Physical motivation
Running molecular dynamics simulations at elevated temperatures or pressures is one of the most demanding practical uses of an MLIP. A model that looks good on static benchmarks can fail catastrophically in MD — producing unbounded forces, violating energy conservation, or crashing within picoseconds of simulation time. This benchmark quantifies simulation survival rate: what fraction of MD runs does a model complete without failing? It also measures inference speed (steps per second as a function of system size), which determines the practical cost of using a model for long-timescale simulations. Two protocols are tested:- Heating (NVT) — isochoric-isothermal molecular dynamics with a temperature ramp from 300 K to 3000 K over 10 ps
- Compression (NPT) — isothermal-isobaric molecular dynamics with simultaneous temperature (300 K → 3000 K) and pressure (0 GPa → 500 GPa) ramps over 10 ps
Structures tested
Simulations are run on structures from the RM24 dataset, which contains a diverse set of inorganic crystal structures spanning multiple chemical families.Temperature and pressure ranges
| Protocol | Ensemble | Temperature range | Pressure range | Duration |
|---|---|---|---|---|
| Heating | NVT (Nosé-Hoover) | 300 K → 3000 K | N/A | 10 ps |
| Compression | NPT (Nosé-Hoover) | 300 K → 3000 K | 0 → 500 GPa | 10 ps |
Metrics
| Metric | Description |
|---|---|
| Valid runs (%) | Percentage of simulations that complete the full duration without crashing |
| Normalized final step | Final simulation step divided by total target steps — a continuous survival proxy |
| Steps per second | MD throughput as a function of number of atoms (log-log scale) |
| Power-law scaling exponent | Fitted exponent n where steps/s ∝ N⁻ⁿ — measures how throughput degrades with system size |
Inference speed is measured and plotted on a log-log scale with power-law fits. The exponent n reflects the model’s scaling with system size — lower n means better scalability to large systems.
Model support
The following models have results for the stability benchmark. Support requires thegpu-tasks: stability entry and, for NPT, npt: true in the model registry.

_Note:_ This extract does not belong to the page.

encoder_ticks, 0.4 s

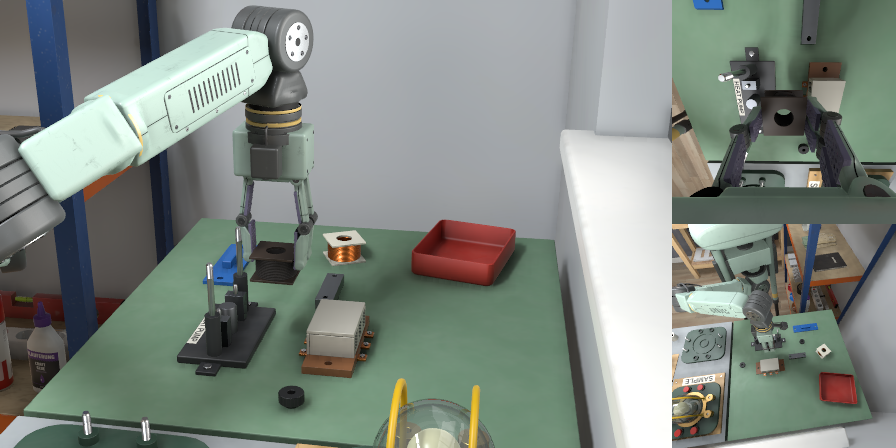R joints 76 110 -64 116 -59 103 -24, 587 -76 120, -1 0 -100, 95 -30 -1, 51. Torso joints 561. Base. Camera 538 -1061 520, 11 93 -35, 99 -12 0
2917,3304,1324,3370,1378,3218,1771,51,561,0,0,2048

| Model | NVT support | NPT support | Training data |
|---|---|---|---|
| MACE-MP(M) | Yes | Yes | MPTrj |
| MACE-MPA | Yes | Yes | MPTrj, Alexandria |
| CHGNet | Yes | Yes | MPTrj |
| M3GNet | Yes | Yes | MPF |
| MatterSim | Yes | Yes | MPTrj, Alexandria |
| ORBv2 | Yes | Yes | MPTrj, Alexandria |
| ORB | Yes | Yes | MPTrj, Alexandria |
| SevenNet | Yes | Yes | MPTrj |
How to run
Two Jupyter notebooks orchestrate the benchmark runs:benchmarks/stability/temperature.ipynb— NVT heating runsbenchmarks/stability/pressure.ipynb— NPT compression runs
Configure SLURM
Edit the cluster settings in
benchmarks/stability/run.py. The default allocates 4 GPUs per node with a 4-hour wall time.Run heating simulations
Open and run
benchmarks/stability/temperature.ipynb. Results are saved as <model>-heating.parquet files in benchmarks/stability/<family>/.Run compression simulations
Open and run
benchmarks/stability/pressure.ipynb. Results are saved as <model>-compression.parquet files.Interpreting results
Survival rate is the primary metric. A model that survives 100% of NVT heating runs is a prerequisite for use in production MD simulations at elevated temperatures. Models with survival rates below 50% should not be used for dynamics without careful per-system validation. Inference speed determines practical usability. The log-log speed vs. atoms plot reveals:- The absolute throughput at a given system size
- How throughput degrades as system size grows (the power-law exponent)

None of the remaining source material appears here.